Recommendation: Before compacting a batch of turns, run a lightweight fact extraction pass on those specific turns. This is OpenClaw's pre-compaction flush pattern adapted for voice.

Implementation sketch:

In voiceContextCompaction.ts, before summarizing a batch, call a focused mini-reflection on just those turns
Use a simpler/cheaper extraction prompt than full micro-reflection (fewer max facts, shorter context)
Run as fire-and-forget alongside the compaction (should not block the compaction itself)
Deduplicate against existing facts via the same semantic dedup path

4. Owner-private memory

Priority: High (for owner-assistant product direction)

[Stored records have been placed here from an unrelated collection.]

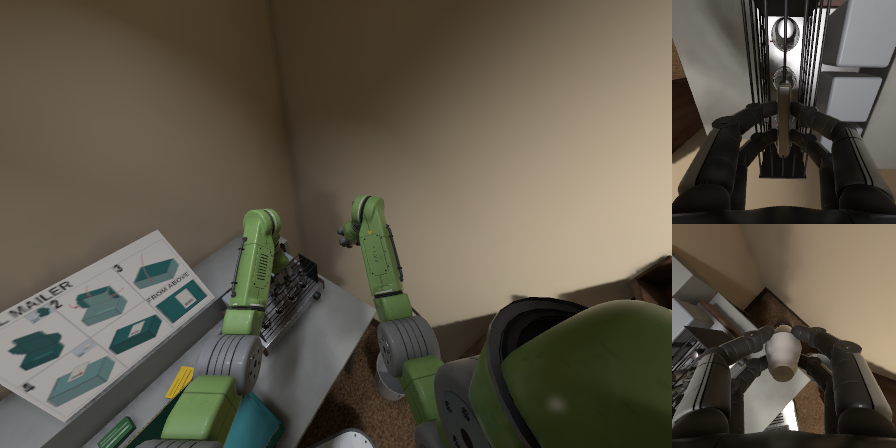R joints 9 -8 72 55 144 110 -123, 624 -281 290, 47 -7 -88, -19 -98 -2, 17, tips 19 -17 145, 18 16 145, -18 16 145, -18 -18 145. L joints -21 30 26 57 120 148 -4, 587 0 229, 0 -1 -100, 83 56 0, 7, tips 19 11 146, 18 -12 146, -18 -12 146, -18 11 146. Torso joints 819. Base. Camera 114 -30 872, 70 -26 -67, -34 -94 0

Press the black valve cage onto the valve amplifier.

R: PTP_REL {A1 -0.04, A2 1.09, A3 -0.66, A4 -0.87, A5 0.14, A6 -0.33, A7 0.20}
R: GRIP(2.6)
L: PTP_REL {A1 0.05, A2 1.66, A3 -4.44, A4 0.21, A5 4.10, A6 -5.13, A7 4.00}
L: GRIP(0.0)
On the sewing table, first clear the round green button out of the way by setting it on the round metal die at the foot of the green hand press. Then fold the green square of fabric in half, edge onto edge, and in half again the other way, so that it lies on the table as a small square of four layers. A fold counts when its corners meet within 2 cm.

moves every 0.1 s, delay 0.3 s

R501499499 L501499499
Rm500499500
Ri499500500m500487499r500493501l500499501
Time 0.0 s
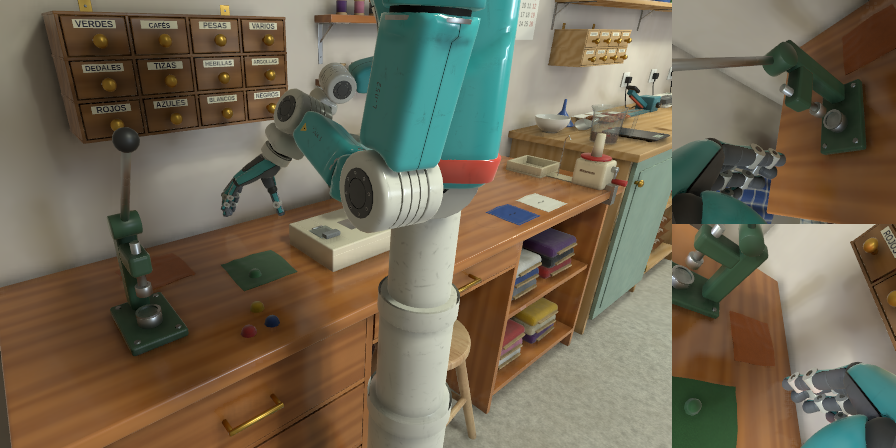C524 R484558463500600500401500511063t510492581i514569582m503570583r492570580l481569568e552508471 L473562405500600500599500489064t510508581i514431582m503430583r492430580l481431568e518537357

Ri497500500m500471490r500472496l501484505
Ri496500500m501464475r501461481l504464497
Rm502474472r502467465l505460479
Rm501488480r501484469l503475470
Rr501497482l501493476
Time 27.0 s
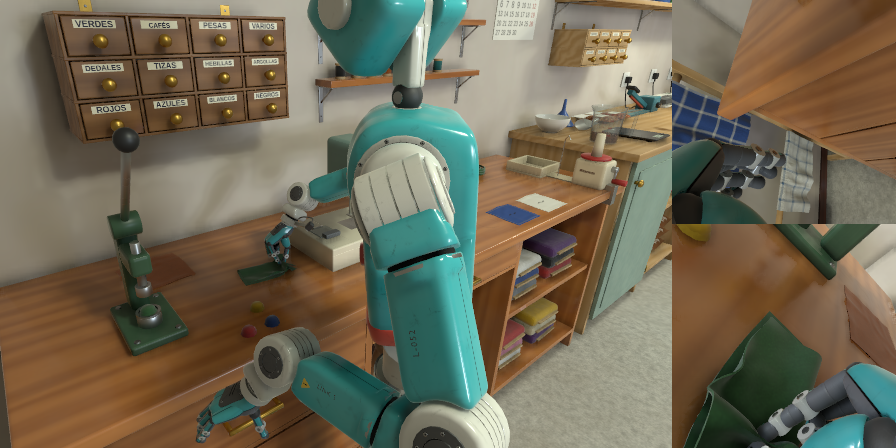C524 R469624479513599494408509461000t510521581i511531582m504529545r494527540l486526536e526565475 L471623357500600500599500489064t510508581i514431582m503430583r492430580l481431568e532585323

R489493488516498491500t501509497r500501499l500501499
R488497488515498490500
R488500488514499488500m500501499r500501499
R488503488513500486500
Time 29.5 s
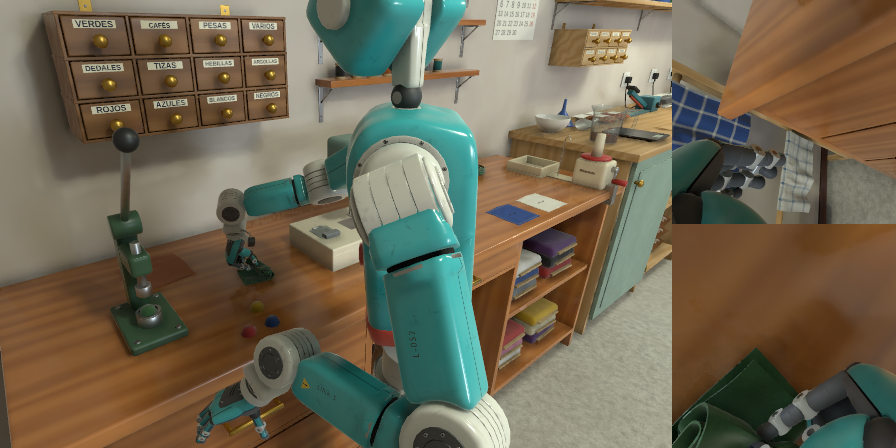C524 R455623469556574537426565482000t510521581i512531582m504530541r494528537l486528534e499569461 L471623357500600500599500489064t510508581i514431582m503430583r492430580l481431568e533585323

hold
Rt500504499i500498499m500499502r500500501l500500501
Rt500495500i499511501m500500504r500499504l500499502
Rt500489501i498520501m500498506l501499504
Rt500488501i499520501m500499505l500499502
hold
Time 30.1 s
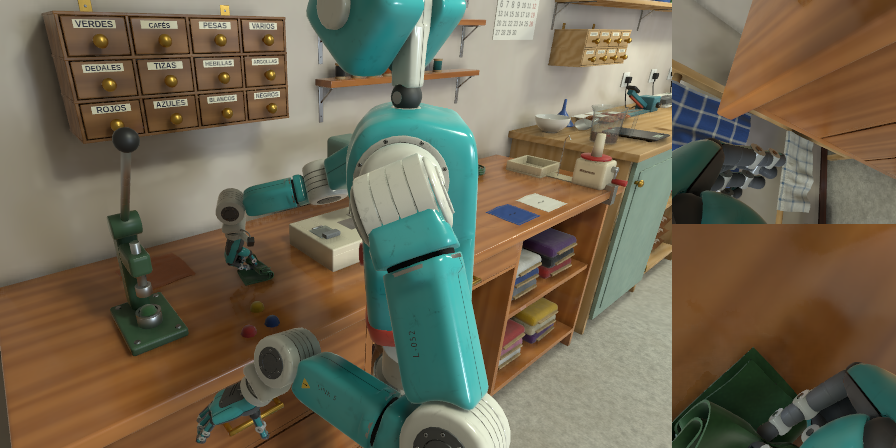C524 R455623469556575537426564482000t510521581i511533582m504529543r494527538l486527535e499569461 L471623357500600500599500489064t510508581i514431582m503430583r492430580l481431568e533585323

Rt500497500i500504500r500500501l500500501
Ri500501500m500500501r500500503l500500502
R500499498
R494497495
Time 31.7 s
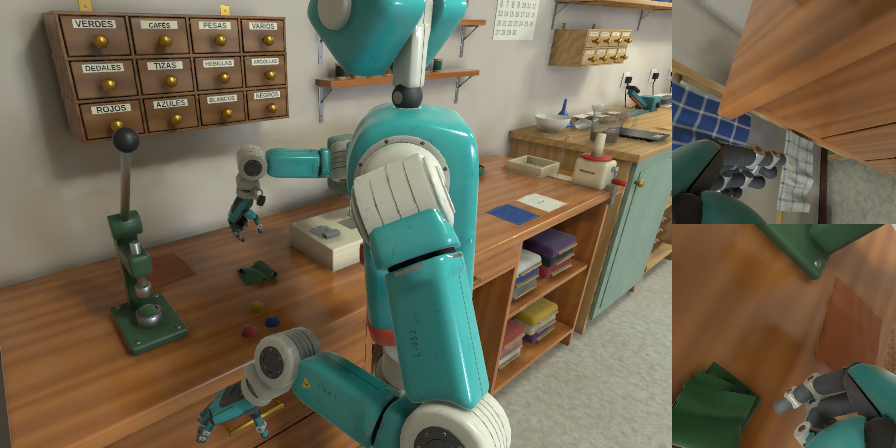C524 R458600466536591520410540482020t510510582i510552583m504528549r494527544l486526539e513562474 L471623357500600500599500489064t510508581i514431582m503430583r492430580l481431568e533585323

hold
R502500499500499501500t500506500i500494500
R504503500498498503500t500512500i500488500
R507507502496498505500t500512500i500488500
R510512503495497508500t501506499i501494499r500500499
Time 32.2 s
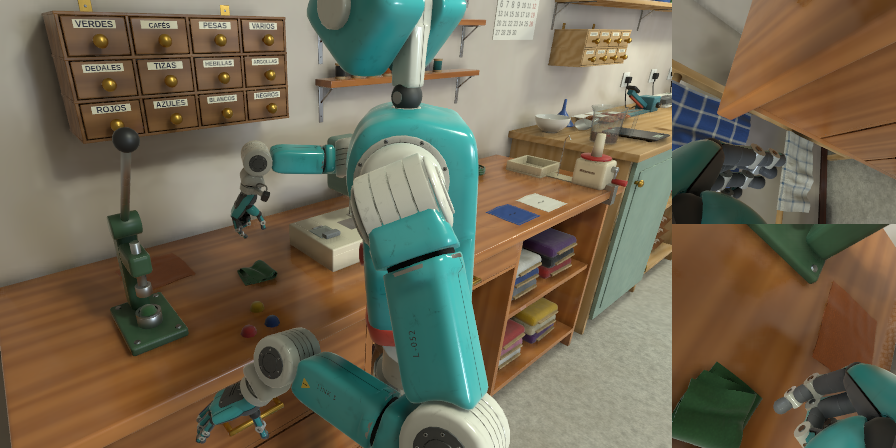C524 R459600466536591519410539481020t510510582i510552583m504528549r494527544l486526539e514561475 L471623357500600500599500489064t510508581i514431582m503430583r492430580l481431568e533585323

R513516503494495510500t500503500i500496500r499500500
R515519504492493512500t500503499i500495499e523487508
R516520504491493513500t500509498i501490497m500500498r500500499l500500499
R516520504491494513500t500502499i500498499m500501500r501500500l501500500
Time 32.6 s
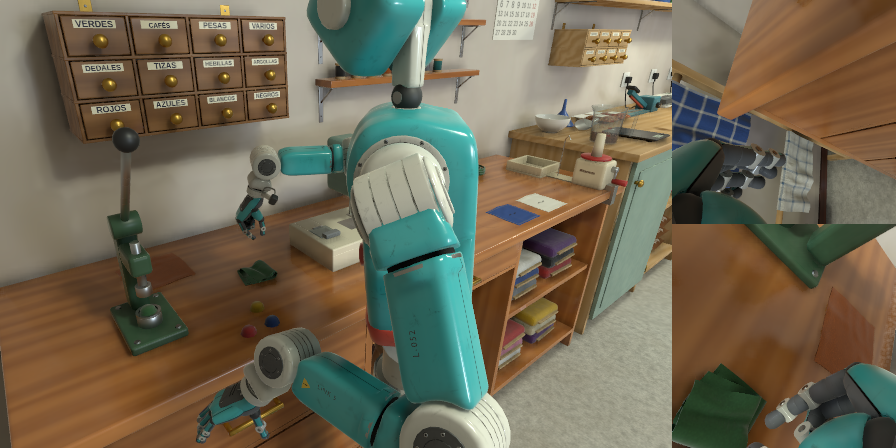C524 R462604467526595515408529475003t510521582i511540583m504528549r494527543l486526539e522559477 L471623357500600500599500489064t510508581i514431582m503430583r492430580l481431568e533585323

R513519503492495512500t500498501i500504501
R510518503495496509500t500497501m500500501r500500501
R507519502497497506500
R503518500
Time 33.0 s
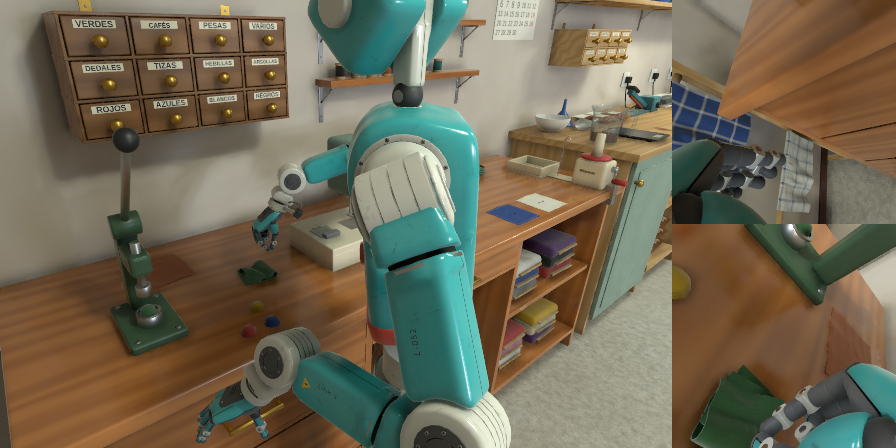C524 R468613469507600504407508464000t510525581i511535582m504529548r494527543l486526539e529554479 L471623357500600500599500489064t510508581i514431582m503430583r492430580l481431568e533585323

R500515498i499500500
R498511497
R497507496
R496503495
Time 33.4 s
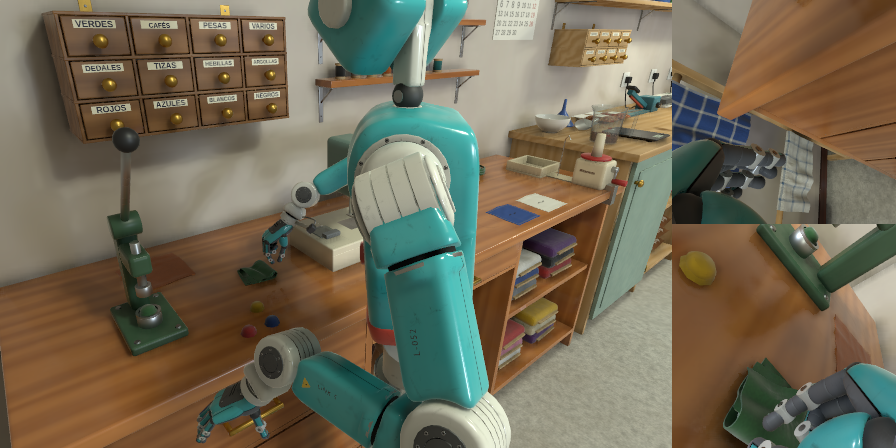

Gap: The owner scope exists in schema and write path but lacks runtime context gating, retrieval enforcement, and dashboard surface.

Recommendation: Execute the remaining steps of owner-private-memory-plan.md:

Implement isOwnerPrivateContext primitive (DM with configured owner, explicit dashboard flows)
Wire retrieval rules: owner facts loaded only in owner-private contexts
Build dashboard Owner Private surface (visually separate from person/community memory)
Add tests for scope isolation
Update canonical docs

5. Text conversation compaction

Priority: Lower (revisit after owner-private memory)

Gap: Text conversations have no compaction. Clanky relies on truncation (limited recent message window) and micro-reflection to handle long text threads. In a fast-moving channel or long DM conversation, important context from 100+ messages ago is simply gone from the prompt.

Recommendation: For long-running DM conversations (especially with the owner), adopt a text-side compaction strategy. This is lower priority because Discord text conversations are naturally more episodic, and conversation_search provides explicit fallback recall.

Implementation sketch:

Track per-channel message count since last compaction
When count exceeds a threshold, compact older messages into a rolling summary
Inject summary as context in subsequent replies
Consider making this DM-only or owner-DM-only initially

6. Memory citations

Priority: Low (nice-to-have)

Gap: When Clanky recalls a fact, the user has no way to know where it came from without the dashboard Inspector.

Recommendation: Consider optional source citations on memory search results in DM/owner contexts. Format could be a Discord message link or channel/timestamp reference. Probably not appropriate for public channels where it would feel awkward and break immersion.

AGENTS.md alignment assessment

The memory system is well-aligned with the agent autonomy principle:

Memory creation is model-driven, not rule-triggered
Memory retrieval is automatic but transparent (injected as context, not hidden)
Micro-reflection and daily reflection are safety nets, not prescriptive rules
The agent can always choose to use or ignore memory tools
Soft guidance ("store long-lived useful facts") not hard rules
[SKIP] remains a valid response even with rich memory context

One area to watch: The voice warm memory system's topic drift detection is a deterministic gate on whether to refresh memory retrieval. Per AGENTS.md, deterministic gates should exist "only for infrastructure safety — permissions, rate limits, acoustic thresholds, budget caps." The warm memory system is a latency/cost optimization that could theoretically suppress relevant memory refresh if cosine similarity misclassifies a topic shift. The thresholds seem reasonable (ambiguous cases conservatively reuse), but it is worth monitoring whether this causes missed retrievals in practice.

Recommended execution order

Cross-modal context bridging — persist voice session summaries, inject into text pipeline
Owner-private memory — complete the remaining implementation steps
BM25 full-text search — replace LIKE scoring with FTS5 BM25
Pre-compaction memory flush — extract facts before voice compaction batches
Text compaction — rolling summary for long DM conversations
Memory citations — optional source references in DM contexts

Items 1-2 are the highest product impact. Items 3-4 are retrieval quality improvements. Items 5-6 are future refinements.